EU Aims to Cut Pesticide Use, Boost Organic Farming

The EU's executive arm wants to halve the use of chemical pesticides by 2030.

A lorry drives along a country road that between a flowering rape field and a freshly tilled field in Pattensen, Germany on April 28.
A lorry drives along a country road that between a flowering rape field and a freshly tilled field in Pattensen, Germany on April 28.
Julian Stratenschulte/dpa via AP

BRUSSELS (AP) — The European Commission unveiled plans Wednesday to protect biodiversity across the 27-nation bloc while building a more sustainable food system, insisting on the need to both reduce the use of pesticides and promote organic farming.

In line with its ambition of cutting greenhouse gas emissions to zero by mid-century, the EU's executive arm wants to halve the use of chemical pesticides by 2030 and to ensure that at least 25% of agricultural land is reserved for organic farming, compared to 8% at the moment. The commission also wants to plant at least 3 extra billion trees over the next ten years.

The use of antimicrobials, which include antibiotics, should also be reduced by 50% for fish and animal farming.

According to EU figures, agricultural activities generate about 10% of total greenhouse gas emissions.

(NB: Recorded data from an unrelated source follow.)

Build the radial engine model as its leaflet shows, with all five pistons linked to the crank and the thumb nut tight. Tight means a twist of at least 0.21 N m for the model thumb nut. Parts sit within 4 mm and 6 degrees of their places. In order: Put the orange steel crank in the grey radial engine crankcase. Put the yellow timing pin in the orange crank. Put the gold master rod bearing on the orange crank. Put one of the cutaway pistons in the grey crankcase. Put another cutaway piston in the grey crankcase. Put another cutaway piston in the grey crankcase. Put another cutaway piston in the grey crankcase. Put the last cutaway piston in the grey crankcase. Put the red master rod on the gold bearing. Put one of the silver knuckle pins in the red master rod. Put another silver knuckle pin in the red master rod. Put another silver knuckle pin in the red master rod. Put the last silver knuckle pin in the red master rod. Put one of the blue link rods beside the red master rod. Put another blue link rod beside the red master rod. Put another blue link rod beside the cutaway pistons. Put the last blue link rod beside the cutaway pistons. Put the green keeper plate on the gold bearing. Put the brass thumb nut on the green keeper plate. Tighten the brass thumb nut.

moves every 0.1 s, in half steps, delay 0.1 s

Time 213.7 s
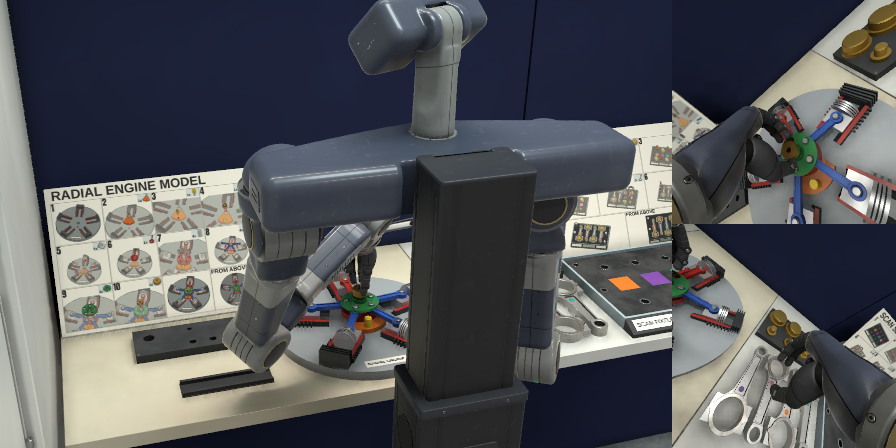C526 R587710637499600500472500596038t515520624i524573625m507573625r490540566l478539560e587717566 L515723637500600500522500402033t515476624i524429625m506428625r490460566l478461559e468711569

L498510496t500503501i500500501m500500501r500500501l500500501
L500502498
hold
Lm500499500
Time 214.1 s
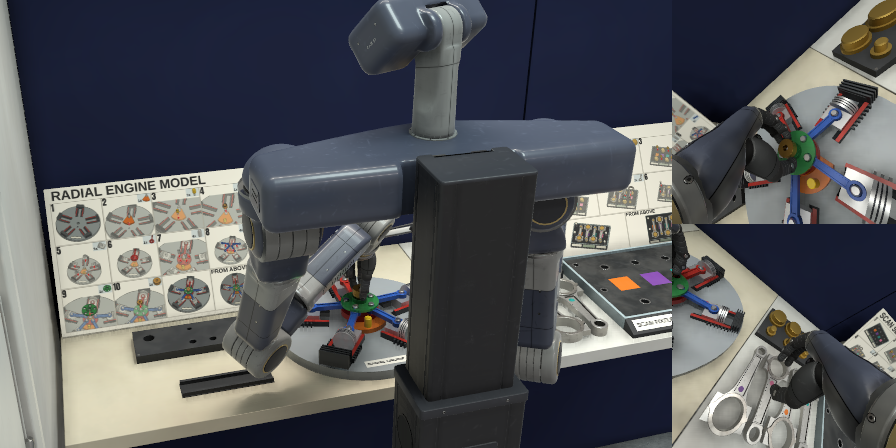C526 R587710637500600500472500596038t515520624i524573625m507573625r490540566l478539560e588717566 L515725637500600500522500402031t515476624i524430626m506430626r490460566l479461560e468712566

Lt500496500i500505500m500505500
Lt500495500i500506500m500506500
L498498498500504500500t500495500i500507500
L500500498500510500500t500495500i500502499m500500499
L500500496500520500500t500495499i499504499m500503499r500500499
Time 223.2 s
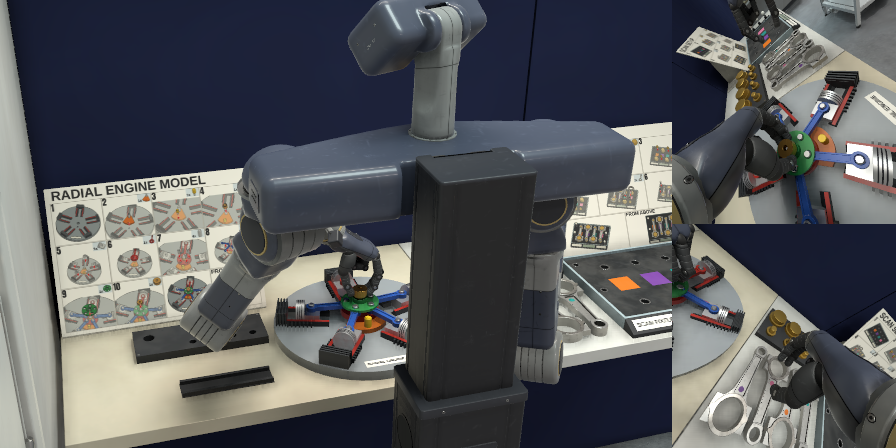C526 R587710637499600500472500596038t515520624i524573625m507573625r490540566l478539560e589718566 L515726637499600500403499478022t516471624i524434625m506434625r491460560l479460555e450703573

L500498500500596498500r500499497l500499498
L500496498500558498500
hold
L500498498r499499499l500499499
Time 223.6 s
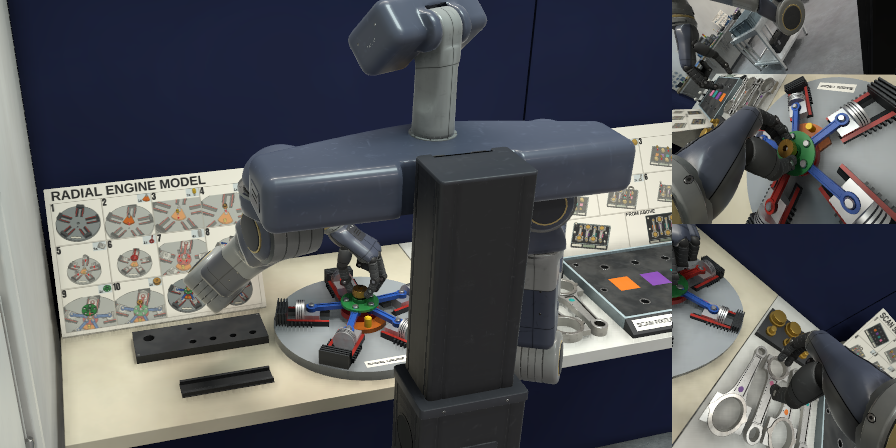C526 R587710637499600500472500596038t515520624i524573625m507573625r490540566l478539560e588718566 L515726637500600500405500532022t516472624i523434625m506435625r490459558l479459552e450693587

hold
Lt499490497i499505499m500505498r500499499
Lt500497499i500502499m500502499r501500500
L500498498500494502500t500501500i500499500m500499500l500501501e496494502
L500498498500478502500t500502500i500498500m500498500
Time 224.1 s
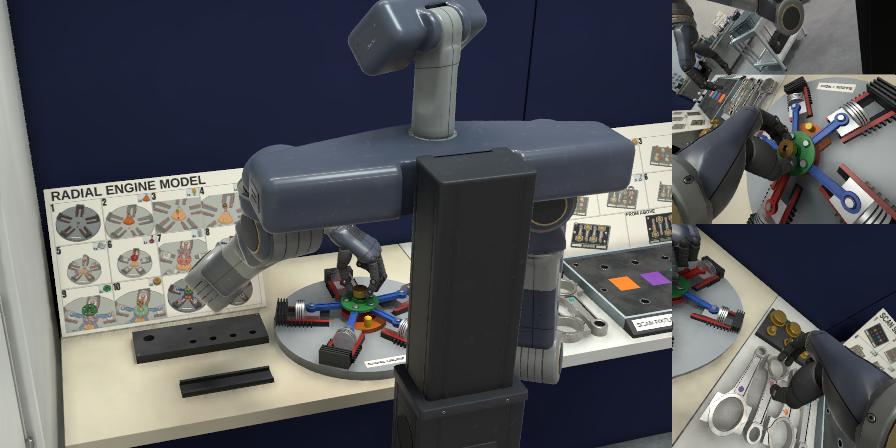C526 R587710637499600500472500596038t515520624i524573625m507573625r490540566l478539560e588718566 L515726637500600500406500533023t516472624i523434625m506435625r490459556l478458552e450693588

“Nature is vital for our physical and mental wellbeing, it filters our air and water, it regulates the climate and it pollinates our crops,” said Stella Kyriakides, the commissioner for Health and Food safety. “But we are acting as if it didn’t matter, and losing it at an unprecedented rate.”

Frans Timmermans, the commission vice-president in charge of the so-called Green Deal, said the new plans, which need to be endorsed by member states, will help the bloc recover from the economic crisis induced by the coronavirus pandemic.

The commission also estimates that investing in organic farming will help create 10-20% more jobs per hectare than traditional farming.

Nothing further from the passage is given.